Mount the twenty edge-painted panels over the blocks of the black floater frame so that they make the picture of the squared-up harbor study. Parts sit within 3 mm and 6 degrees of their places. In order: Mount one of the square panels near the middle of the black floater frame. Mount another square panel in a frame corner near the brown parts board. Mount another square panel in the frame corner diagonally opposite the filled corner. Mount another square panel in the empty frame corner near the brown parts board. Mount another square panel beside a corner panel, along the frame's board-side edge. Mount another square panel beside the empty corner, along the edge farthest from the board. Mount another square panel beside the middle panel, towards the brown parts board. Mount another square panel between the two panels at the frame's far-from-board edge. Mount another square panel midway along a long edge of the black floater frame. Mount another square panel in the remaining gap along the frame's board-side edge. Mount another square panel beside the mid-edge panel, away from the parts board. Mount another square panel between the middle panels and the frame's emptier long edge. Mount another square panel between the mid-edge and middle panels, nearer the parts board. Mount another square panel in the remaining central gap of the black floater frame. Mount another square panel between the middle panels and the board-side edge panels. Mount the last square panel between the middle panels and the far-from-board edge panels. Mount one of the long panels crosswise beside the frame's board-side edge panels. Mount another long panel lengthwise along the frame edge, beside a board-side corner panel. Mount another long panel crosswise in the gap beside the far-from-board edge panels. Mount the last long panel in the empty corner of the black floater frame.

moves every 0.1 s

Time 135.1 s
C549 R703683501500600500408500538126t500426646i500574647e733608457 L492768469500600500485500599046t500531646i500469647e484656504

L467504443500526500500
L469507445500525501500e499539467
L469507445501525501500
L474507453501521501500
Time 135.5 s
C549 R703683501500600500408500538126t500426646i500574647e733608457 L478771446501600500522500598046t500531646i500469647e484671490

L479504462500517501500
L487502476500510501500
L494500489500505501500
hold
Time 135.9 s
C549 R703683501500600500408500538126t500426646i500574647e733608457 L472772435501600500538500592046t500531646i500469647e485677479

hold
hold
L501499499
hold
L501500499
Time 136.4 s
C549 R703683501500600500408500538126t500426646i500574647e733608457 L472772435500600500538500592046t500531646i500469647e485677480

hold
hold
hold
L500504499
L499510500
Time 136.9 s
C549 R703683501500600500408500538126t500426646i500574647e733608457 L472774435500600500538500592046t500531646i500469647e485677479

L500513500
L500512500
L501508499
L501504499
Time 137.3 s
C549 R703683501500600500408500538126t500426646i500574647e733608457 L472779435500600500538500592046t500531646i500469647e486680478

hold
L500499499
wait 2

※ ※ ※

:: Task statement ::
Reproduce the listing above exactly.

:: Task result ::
Mount the twenty edge-painted panels over the blocks of the black floater frame so that they make the picture of the squared-up harbor study. Parts sit within 3 mm and 6 degrees of their places. In order: Mount one of the square panels near the middle of the black floater frame. Mount another square panel in a frame corner near the brown parts board. Mount another square panel in the frame corner diagonally opposite the filled corner. Mount another square panel in the empty frame corner near the brown parts board. Mount another square panel beside a corner panel, along the frame's board-side edge. Mount another square panel beside the empty corner, along the edge farthest from the board. Mount another square panel beside the middle panel, towards the brown parts board. Mount another square panel between the two panels at the frame's far-from-board edge. Mount another square panel midway along a long edge of the black floater frame. Mount another square panel in the remaining gap along the frame's board-side edge. Mount another square panel beside the mid-edge panel, away from the parts board. Mount another square panel between the middle panels and the frame's emptier long edge. Mount another square panel between the mid-edge and middle panels, nearer the parts board. Mount another square panel in the remaining central gap of the black floater frame. Mount another square panel between the middle panels and the board-side edge panels. Mount the last square panel between the middle panels and the far-from-board edge panels. Mount one of the long panels crosswise beside the frame's board-side edge panels. Mount another long panel lengthwise along the frame edge, beside a board-side corner panel. Mount another long panel crosswise in the gap beside the far-from-board edge panels. Mount the last long panel in the empty corner of the black floater frame.

moves every 0.1 s

Time 135.1 s
C549 R703683501500600500408500538126t500426646i500574647e733608457 L492768469500600500485500599046t500531646i500469647e484656504

L467504443500526500500
L469507445500525501500e499539467
L469507445501525501500
L474507453501521501500
Time 135.5 s
C549 R703683501500600500408500538126t500426646i500574647e733608457 L478771446501600500522500598046t500531646i500469647e484671490

L479504462500517501500
L487502476500510501500
L494500489500505501500
hold
Time 135.9 s
C549 R703683501500600500408500538126t500426646i500574647e733608457 L472772435501600500538500592046t500531646i500469647e485677479

hold
hold
L501499499
hold
L501500499
Time 136.4 s
C549 R703683501500600500408500538126t500426646i500574647e733608457 L472772435500600500538500592046t500531646i500469647e485677480

hold
hold
hold
L500504499
L499510500
Time 136.9 s
C549 R703683501500600500408500538126t500426646i500574647e733608457 L472774435500600500538500592046t500531646i500469647e485677479

L500513500
L500512500
L501508499
L501504499
Time 137.3 s
C549 R703683501500600500408500538126t500426646i500574647e733608457 L472779435500600500538500592046t500531646i500469647e486680478

hold
L500499499
wait 2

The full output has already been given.